On Fri, Sep 23, 2022 at 11:40:51AM -0400, Laine Stump wrote:
It's been a few years, but my recollection is that before
starting a
libvirtd that will run a guest with a vfio device, a privileged process
needs to
1) increase the locked memory limit for the user that will be running qemu
(eg. by adding a file with the increased limit to /etc/security/limits.d)
2) bind the device to the vfio-pci driver, and
3) chown /dev/vfio/$iommu_group to the user running qemu.
Here is what is going on to resolve this:
1) iommufd internally supports two ways to account ulimits, the vfio
way and the io_uring way. Each FD operates in its own mode.
When /dev/iommu is opened the FD defaults to the io_uring way, when
/dev/vfio/vfio is opened it uses the VFIO way. This means
/dev/vfio/vfio is not a symlink, there is a new kconfig
now to make iommufd directly provide a miscdev.

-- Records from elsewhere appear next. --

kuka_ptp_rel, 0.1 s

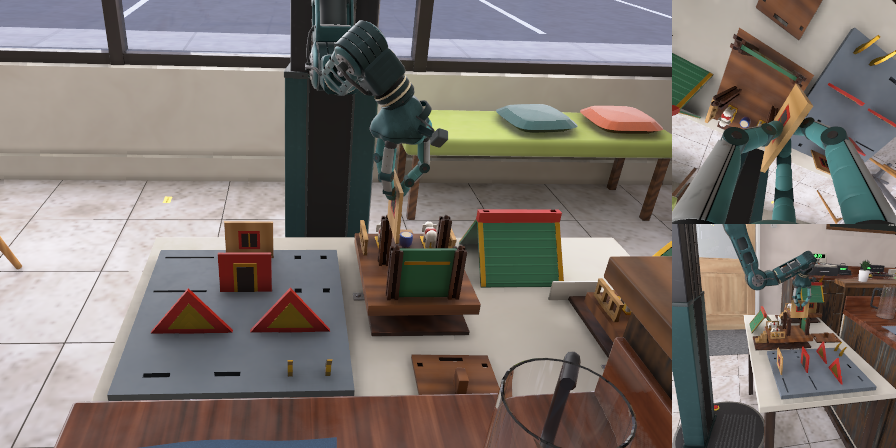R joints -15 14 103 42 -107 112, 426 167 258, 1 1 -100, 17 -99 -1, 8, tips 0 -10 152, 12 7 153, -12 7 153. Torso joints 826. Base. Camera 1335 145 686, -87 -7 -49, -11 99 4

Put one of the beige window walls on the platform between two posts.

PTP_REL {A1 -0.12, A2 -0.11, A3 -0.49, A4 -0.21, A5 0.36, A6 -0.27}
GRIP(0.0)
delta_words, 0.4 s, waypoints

2) There is an ioctl IOMMU_OPTION_RLIMIT_MODE which allows a
privileged user to query/set which mode the FD will run in.
The idea is that libvirt will open iommufd, the first action will
be to set vfio compat mode, and then it will fd pass the fd to
qemu and qemu will operate in the correct sandbox.
3) We are working on a cgroup for FOLL_LONGTERM, it is a big job but
this should prove a comprehensive resolution to this problem across
the kernel and improve the qemu sandbox security.
Still TBD, but most likely when the cgroup supports this libvirt
would set the rlimit to unlimited, then set new mlock and
FOLL_LONGTERM cgroup limits to create the sandbox.
Jason